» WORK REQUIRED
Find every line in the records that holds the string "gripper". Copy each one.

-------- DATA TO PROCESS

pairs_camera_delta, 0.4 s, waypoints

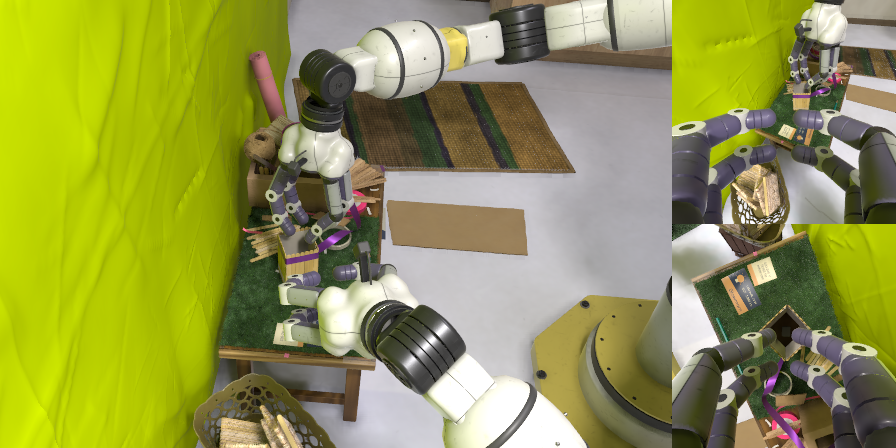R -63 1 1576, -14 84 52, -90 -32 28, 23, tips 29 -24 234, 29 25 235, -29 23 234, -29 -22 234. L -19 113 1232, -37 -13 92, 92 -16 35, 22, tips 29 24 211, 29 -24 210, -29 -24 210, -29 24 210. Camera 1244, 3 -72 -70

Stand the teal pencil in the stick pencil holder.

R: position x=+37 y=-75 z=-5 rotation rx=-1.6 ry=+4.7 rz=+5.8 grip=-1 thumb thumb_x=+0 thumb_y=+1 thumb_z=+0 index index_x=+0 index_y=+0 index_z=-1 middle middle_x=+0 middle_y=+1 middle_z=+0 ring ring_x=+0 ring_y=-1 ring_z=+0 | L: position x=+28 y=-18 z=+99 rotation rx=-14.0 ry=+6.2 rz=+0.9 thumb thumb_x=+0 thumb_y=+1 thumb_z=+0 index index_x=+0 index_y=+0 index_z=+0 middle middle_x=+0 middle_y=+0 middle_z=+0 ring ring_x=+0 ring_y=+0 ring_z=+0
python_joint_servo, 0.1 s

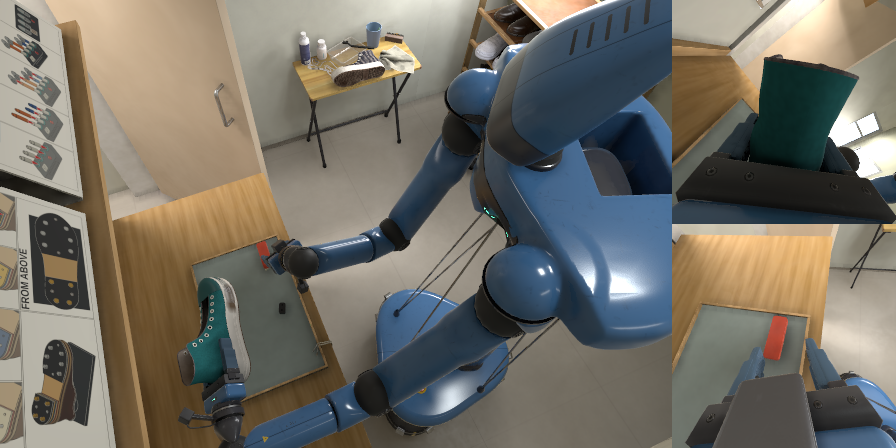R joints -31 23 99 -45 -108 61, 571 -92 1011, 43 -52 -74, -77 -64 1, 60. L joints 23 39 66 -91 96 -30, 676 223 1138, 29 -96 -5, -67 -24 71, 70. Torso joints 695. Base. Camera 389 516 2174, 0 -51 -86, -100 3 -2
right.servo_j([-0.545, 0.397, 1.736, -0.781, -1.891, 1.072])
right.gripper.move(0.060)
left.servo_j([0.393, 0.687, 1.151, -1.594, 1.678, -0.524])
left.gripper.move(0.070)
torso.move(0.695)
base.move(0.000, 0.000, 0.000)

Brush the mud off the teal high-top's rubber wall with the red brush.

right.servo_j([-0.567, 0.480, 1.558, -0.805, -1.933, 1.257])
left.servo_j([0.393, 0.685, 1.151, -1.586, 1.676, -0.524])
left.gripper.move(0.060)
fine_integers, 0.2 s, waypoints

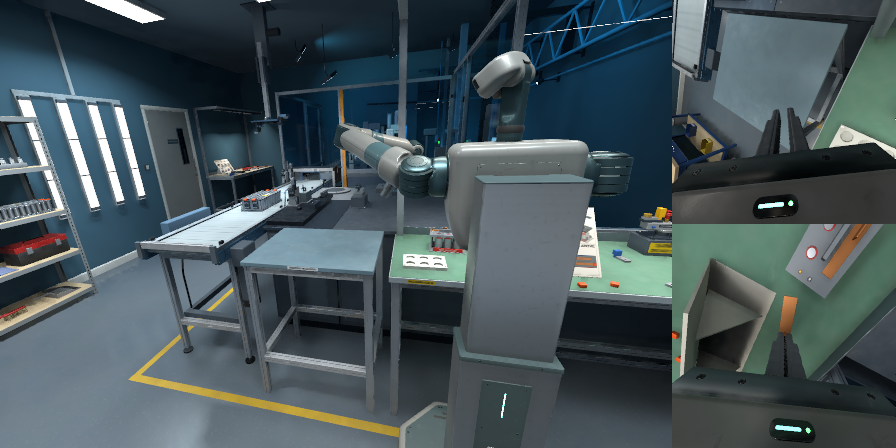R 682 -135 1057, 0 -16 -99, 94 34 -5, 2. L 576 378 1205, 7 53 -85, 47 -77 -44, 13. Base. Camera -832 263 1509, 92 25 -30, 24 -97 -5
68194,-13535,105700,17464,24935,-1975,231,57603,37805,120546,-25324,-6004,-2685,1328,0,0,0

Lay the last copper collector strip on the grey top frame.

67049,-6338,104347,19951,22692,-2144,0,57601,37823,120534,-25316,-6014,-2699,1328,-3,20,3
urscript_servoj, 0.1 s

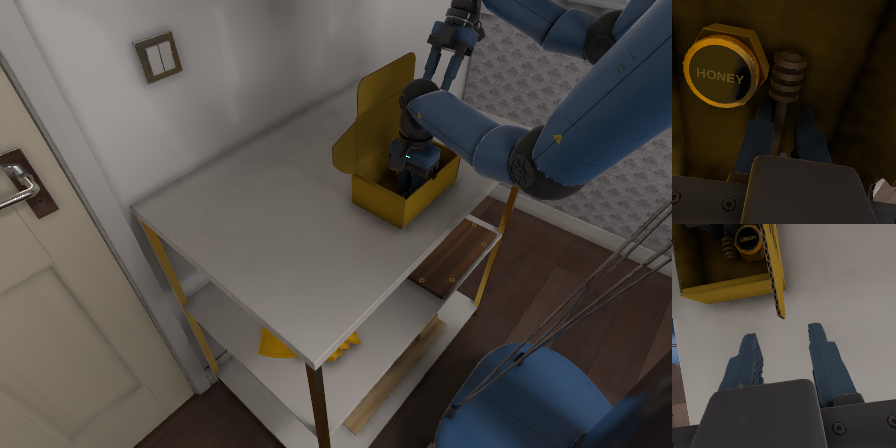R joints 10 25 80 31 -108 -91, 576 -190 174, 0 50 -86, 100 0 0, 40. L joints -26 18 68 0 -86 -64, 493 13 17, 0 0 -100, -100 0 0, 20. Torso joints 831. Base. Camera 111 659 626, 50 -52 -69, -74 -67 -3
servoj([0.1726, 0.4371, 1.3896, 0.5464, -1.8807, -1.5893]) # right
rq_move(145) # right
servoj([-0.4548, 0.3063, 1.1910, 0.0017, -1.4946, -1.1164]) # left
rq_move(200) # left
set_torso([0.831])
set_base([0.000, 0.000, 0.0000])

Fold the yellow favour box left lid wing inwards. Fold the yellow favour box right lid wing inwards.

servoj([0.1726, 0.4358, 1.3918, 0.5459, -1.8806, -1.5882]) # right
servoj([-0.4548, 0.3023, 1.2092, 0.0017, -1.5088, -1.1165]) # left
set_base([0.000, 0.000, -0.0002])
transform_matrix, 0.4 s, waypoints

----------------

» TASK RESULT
right.gripper.move(0.060)
left.gripper.move(0.070)
left.gripper.move(0.060)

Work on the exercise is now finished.